Getting started with Privacy Protect

This page contains information to help you get started with Privacy Protect in Semarchy xDI.

Overview

Privacy Protect Component allows anonymizing, pseudonymizing and generating data in databases. It gives the capability to companies to comply with GDPR (General Data Protection Regulation).

GDPR is a European directive to protect personal data. This new regulation replaces 1995 data protection laws and entered into force the 24 th May 2016 and is mandatory for all companies, administrations or European organisms, from the 25th May 2018.

Prerequisites

Import the reference project

Privacy Protect Component requires a reference project to load the standard dictionaries that are shipped within.

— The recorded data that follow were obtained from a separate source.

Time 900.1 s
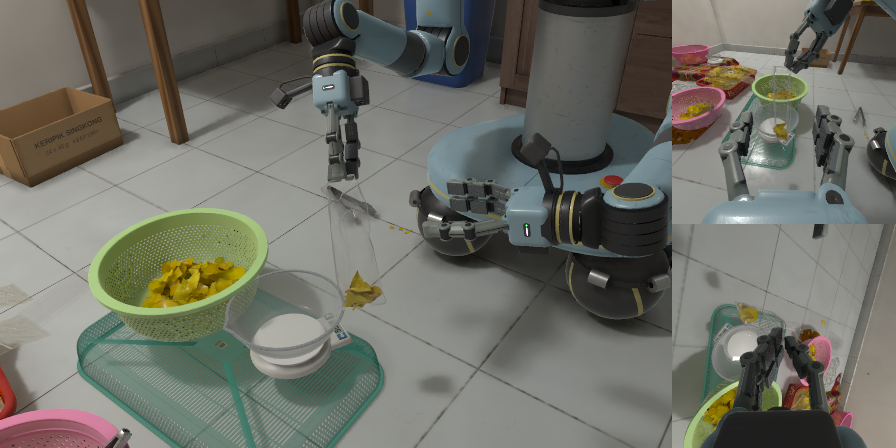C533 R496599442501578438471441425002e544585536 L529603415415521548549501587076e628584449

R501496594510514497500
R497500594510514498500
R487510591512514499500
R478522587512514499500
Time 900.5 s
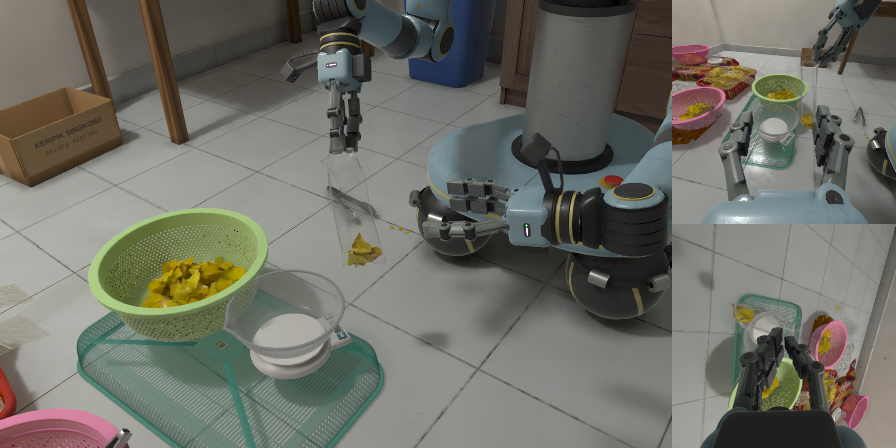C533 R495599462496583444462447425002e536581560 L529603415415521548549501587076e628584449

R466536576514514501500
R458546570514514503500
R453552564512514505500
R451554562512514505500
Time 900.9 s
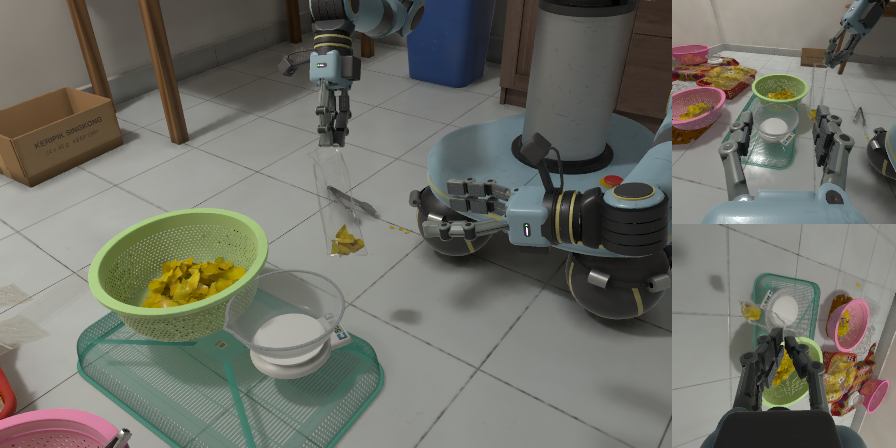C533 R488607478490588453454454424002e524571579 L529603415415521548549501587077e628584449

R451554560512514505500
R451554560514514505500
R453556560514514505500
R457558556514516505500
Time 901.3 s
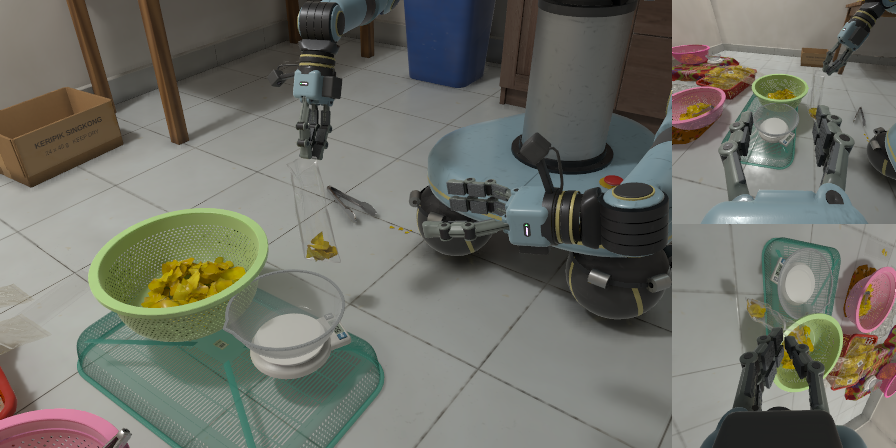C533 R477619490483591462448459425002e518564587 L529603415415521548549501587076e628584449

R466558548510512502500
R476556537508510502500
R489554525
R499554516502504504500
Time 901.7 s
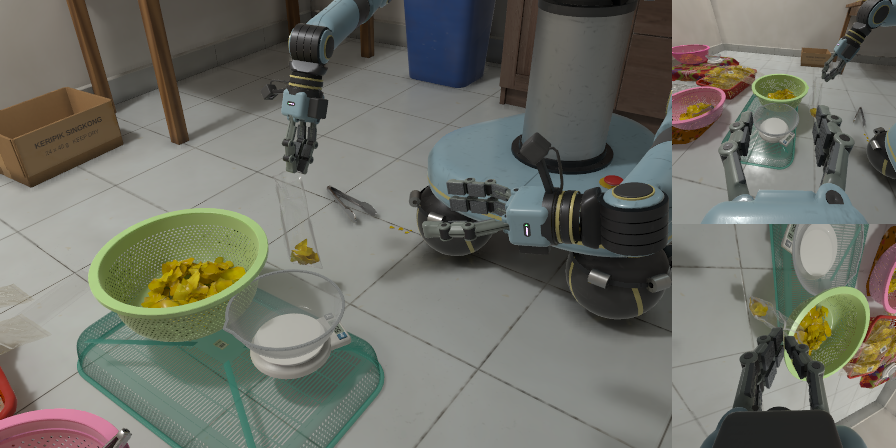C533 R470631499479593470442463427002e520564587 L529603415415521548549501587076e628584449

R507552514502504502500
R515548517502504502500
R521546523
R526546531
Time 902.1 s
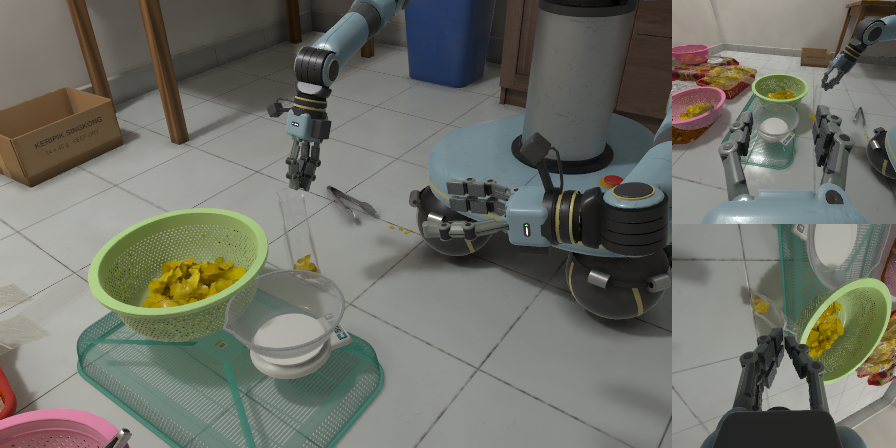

To import Privacy Protect reference project:

Right click in the Project Explorer view.
Choose "Import".
Then select "Reference - Privacy Protect" in the "General" folder.
Confirm the name of the reference project after pushing the next button.

Click on import:

reference project import menu

Choose the reference project:

reference project import wizard

Privacy Protect reference project is created:

reference project imported

Configure the Metadata

Overview

To drive Personal Data protection in Privacy Protect, you must parametrize the tool at 3 levels in Metadata properties of a database, using the "Privacy Protect" view.

Schema level

It’s required to complete some of the following fields to configure the usage of privacy protect on the source schema:

Masks and database schemas to use
Default geographic coverage for the database schema to configure

Example:

configuration at schema level

Table/datastore level

It’s required to complete some of the following fields to configurate the usage of privacy protect on the required source datastores (to complete for each table involved in Privacy Protect usage):

Dependency with other tables
Table default geographic coverage
Row generation (to generate rows in empty tables)
Source data selection (filters and order by clause)

Example:

configuration at table level

This is an example of an empty table needing 300000 rows to be generated for a Mexican (MEX) table default Geographic coverage.

As it’s displayed on the screen copy, another way to protect personal data exists: you can generate rows on empty tables instead of data substitution on table with existing rows.

In this case, you will have to define methods on each column of each table, as described in the next chapter.

Column level

It’s required to complete some of the following fields to configure the usage of privacy protect on the required source fields:

Dependency with other tables
Table default geographic coverage
Row generation (to generate rows in empty tables)
Source data selection (filters and order by clause)

Example:

configuration at table level

This is an example of a lastname column substituted using a "lastname" standard dictionary, with no NULL value generated, an init cap transformation applied on substituted lastname, a geographic coverage on several countries (FRA, DEU, ESP, GBR, MEX, and more…) and a generation not uniformly distributed.

Privacy Protect methods

Overview

Different methods are available in Privacy Protect.

To apply the best protection on your data, you must choose the better method for each of your columns, depending on each data itself and on your business and technical context.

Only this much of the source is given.